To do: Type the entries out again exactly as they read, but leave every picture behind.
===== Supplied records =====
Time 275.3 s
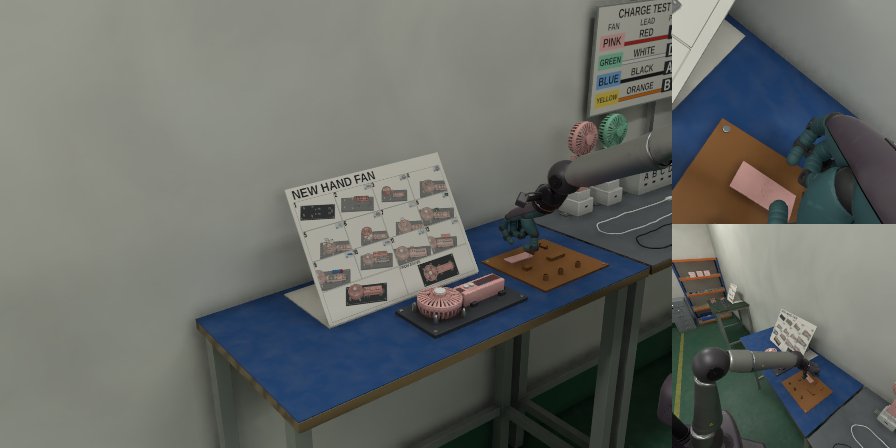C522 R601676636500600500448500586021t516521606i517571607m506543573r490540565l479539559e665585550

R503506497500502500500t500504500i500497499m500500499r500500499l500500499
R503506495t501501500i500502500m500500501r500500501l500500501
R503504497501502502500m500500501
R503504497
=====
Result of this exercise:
Time 275.3 s
C522 R601676636500600500448500586021t516521606i517571607m506543573r490540565l479539559e665585550

R503506497500502500500t500504500i500497499m500500499r500500499l500500499
R503506495t501501500i500502500m500500501r500500501l500500501
R503504497501502502500m500500501
R503504497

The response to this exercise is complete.